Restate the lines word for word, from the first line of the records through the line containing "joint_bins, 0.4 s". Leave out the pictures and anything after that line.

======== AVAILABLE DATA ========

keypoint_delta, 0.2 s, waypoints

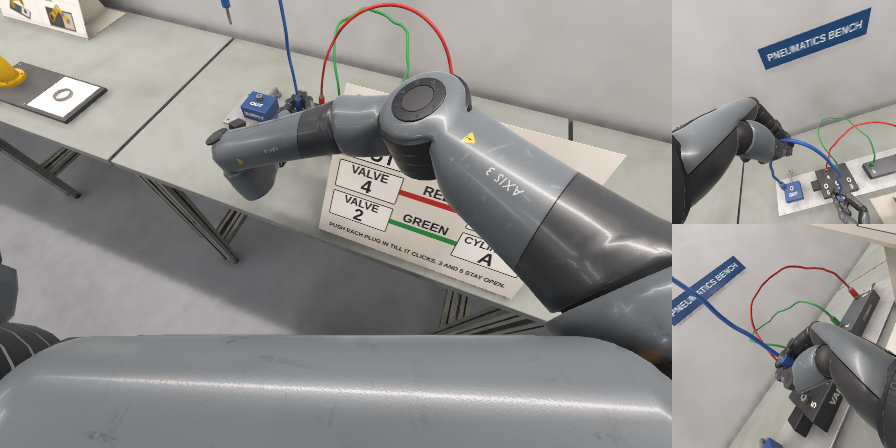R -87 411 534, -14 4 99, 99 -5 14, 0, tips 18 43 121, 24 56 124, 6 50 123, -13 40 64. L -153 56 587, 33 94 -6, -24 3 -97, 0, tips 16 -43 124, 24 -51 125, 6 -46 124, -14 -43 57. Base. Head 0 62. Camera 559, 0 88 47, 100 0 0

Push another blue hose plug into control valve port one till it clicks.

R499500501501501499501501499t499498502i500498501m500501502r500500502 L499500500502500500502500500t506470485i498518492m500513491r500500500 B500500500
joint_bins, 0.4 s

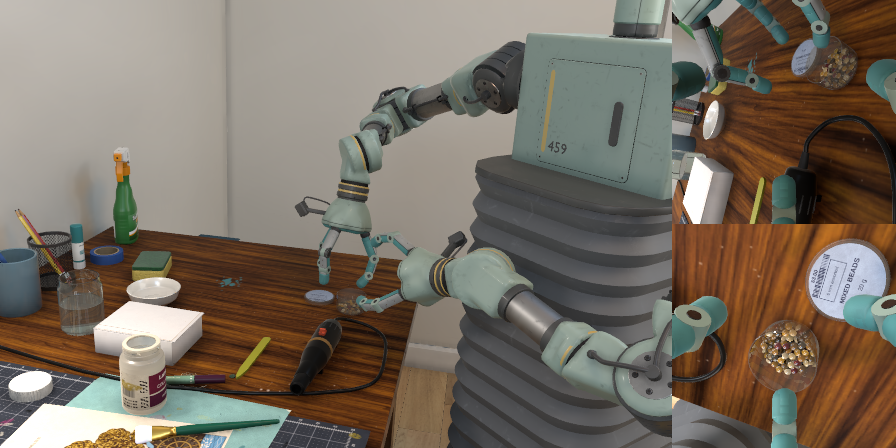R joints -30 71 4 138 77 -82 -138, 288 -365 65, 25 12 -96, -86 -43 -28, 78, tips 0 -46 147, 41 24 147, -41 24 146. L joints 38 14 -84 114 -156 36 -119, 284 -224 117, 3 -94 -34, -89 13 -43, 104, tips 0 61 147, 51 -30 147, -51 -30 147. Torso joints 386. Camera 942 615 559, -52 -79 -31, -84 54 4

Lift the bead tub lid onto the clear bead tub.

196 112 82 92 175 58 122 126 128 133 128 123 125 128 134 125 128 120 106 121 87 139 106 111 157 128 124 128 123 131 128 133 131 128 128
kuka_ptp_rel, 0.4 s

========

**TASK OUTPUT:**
keypoint_delta, 0.2 s, waypoints

R -87 411 534, -14 4 99, 99 -5 14, 0, tips 18 43 121, 24 56 124, 6 50 123, -13 40 64. L -153 56 587, 33 94 -6, -24 3 -97, 0, tips 16 -43 124, 24 -51 125, 6 -46 124, -14 -43 57. Base. Head 0 62. Camera 559, 0 88 47, 100 0 0

Push another blue hose plug into control valve port one till it clicks.

R499500501501501499501501499t499498502i500498501m500501502r500500502 L499500500502500500502500500t506470485i498518492m500513491r500500500 B500500500
joint_bins, 0.4 s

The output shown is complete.